Cronologia de um descaso: dias de agonia e falta de ação
A história da capivara no canal das catraias começou no domingo (7) pela manhã, quando o animal foi avistado pela primeira vez no cais da região portuária. Sua presença ali, embora incomum, não é totalmente inédita, visto que esses roedores são adaptáveis e frequentemente encontrados em ambientes aquáticos próximos a áreas urbanizadas. No entanto, a proximidade com o tráfego de embarcações e a ausência de um habitat natural seguro indicavam a necessidade de intervenção.
O primeiro avistamento e a tentativa frustrada de resgate
A Autoridade Portuária de Santos (APS) confirmou o avistamento da capivara no cais na manhã de domingo. De imediato, a entidade informou ter acionado o Corpo de Bombeiros para realizar o resgate. Contudo, a tentativa não obteve sucesso. Segundo relatos, ao se aproximarem do animal, os agentes do Corpo de Bombeiros testemunharam a capivara se lançar nas águas do canal, uma reação comum de defesa de animais silvestres sob estresse. A partir desse momento, o animal permaneceu no ambiente aquático, onde foi novamente visto por moradores. A dificuldade em capturar o animal em um ambiente dinâmico como o canal, com o fluxo de embarcações, representou um desafio significativo para as equipes.
Apelo da comunidade e a burocracia do atendimento
Na manhã de segunda-feira (8), por volta das 7h, a capivara foi novamente avistada por moradores que realizavam a travessia no canal das catraias, um ponto de intensa circulação entre Santos e Guarujá. Imagens registradas mostravam o animal aparentemente imóvel, mas com a cabeça fora d’água, indicando que ainda estava vivo, porém em uma condição preocupante. Diante da situação, a comunidade voltou a acionar as autoridades, buscando um novo resgate. Lamentavelmente, nenhum órgão compareceu ao local após esses acionamentos iniciais.
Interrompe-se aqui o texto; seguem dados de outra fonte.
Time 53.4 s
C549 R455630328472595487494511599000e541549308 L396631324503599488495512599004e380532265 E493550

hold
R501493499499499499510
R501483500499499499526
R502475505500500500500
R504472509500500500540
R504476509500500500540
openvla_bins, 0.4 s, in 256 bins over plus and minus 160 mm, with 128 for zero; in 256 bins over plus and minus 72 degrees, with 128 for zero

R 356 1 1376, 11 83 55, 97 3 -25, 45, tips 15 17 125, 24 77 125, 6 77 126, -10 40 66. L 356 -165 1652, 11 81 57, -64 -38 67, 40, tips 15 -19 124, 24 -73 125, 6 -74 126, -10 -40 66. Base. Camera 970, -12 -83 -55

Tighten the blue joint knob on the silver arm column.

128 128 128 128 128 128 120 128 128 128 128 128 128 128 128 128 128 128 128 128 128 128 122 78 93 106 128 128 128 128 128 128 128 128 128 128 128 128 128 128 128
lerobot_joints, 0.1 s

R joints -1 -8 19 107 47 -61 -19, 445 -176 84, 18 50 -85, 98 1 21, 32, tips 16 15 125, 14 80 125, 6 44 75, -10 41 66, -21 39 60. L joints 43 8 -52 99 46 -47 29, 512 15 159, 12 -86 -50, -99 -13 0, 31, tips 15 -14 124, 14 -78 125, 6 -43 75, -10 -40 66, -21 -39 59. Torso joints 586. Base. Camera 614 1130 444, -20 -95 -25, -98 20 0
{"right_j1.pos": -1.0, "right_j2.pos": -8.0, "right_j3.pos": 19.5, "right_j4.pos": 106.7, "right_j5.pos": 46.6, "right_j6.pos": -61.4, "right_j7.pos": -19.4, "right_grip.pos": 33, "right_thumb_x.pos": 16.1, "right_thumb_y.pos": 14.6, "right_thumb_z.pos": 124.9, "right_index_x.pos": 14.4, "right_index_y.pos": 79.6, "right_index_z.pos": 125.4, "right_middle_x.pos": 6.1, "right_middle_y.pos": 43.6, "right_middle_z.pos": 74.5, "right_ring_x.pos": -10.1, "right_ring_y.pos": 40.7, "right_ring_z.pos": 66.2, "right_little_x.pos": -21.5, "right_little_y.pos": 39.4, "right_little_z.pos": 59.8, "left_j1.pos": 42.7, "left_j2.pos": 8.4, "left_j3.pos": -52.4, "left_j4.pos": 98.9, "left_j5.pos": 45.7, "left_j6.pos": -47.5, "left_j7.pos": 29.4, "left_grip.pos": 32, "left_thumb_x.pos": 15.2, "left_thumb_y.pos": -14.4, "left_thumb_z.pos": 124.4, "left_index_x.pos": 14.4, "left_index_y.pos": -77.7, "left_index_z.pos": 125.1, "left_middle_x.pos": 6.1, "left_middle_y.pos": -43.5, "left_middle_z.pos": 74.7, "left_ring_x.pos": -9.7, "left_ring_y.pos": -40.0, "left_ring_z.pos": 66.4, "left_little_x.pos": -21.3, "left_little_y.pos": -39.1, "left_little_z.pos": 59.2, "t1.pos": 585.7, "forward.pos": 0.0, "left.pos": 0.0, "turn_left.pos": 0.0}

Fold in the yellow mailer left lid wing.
A demora na resposta e a aparente falta de coordenação levaram a presidente do Instituto Eliseu, Leila Abreu, a gravar um vídeo na terça-feira (9), fazendo um apelo público por apoio e resgate. O Instituto Eliseu é uma organização conhecida por atuar no recebimento e tratamento de animais abandonados ou vítimas de maus-tratos na região, e a intervenção de Leila Abreu ressaltou a urgência e o desamparo da situação. A visibilidade do caso, amplificada pelas redes sociais e pelo clamor da comunidade, esperava catalisar uma ação efetiva que, infelizmente, não veio a tempo. A burocracia e a falta de clareza nas responsabilidades entre os diversos entes governamentais pareciam criar um limbo que impedia uma resposta ágil e eficaz.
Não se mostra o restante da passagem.